Dia menuturkan, ada banyak dokumen, naskah perjanjian, undang-undang, dan resolusi yang disahkan antara abad ke-17 dan ke-18 yang menunjukkan berbagai macam aktivitas komunitas Muslim Indian. Seperti Perjanjian Persahabatan yang ditandatangani di Sungai Delaware pada 1787, misalnya. Kesepakatan antara Abdel-Khak dan Muhammad Ibnu Abdullah tersebut menjelaskan hak-hak masyarakat Indian di bidang perdagangan, pelayaran maritim, dan pemerintahan—yang pada waktu itu sejalan dengan Islam.
“Sayangnya informasi semacam ini sangat jarang diketahui orang banyak karena tidak pernah disebutkan dalam buku-buku sejarah,” ujar Mahir.
Menurutnya, banyak istilah yang digunakan oleh komunitas Indian yang dipengaruhi kata-kata dari bahasa Arab, Persia, dan Ibrani.
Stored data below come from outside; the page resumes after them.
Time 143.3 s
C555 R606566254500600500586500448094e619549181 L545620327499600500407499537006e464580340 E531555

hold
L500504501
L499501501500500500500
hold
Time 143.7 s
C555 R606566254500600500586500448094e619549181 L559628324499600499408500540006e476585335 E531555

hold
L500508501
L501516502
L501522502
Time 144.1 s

Bahkan, aturan berbusana yang melekat pada orang-orang Indian di masa lampau, terutama suku Cherokee, juga banyak mendapat sentuhan nilai-nilai Islami.
“Jika Anda membuka salah satu buku tua yang berisi tentang pakaian tradisional masyarakat Cherokee sampai pada 1832, maka Anda akan melihat kaum pria mengenakan sorban, sedangkan kaum perempuannya memakai penutup kepala yang panjang,” tuturnya.
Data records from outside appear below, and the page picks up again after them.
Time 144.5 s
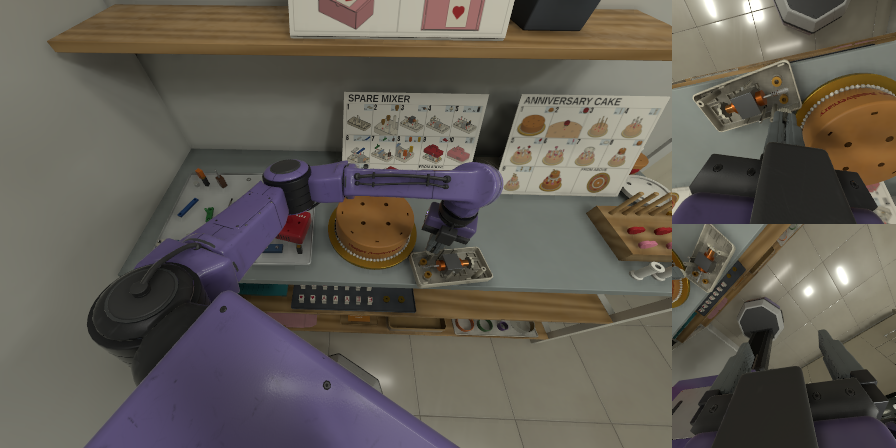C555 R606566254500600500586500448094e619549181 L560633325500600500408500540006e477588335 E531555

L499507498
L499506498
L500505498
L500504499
Tidak hanya itu, kata Mahir lagi, pemimpin Cherokee terakhir yang hidup pada abad ke-19 juga memiliki nama Muslim, yaitu Ramadhan Ibnu Wati. Namun, pengaruh Islam yang pernah tumbuh di kalangan masyarakat Indian tersebut kini seakan-akan punah. Hari ini, tanah leluhur mereka, benua Amerika, hampir seluruhnya diwarnai oleh peradaban Barat.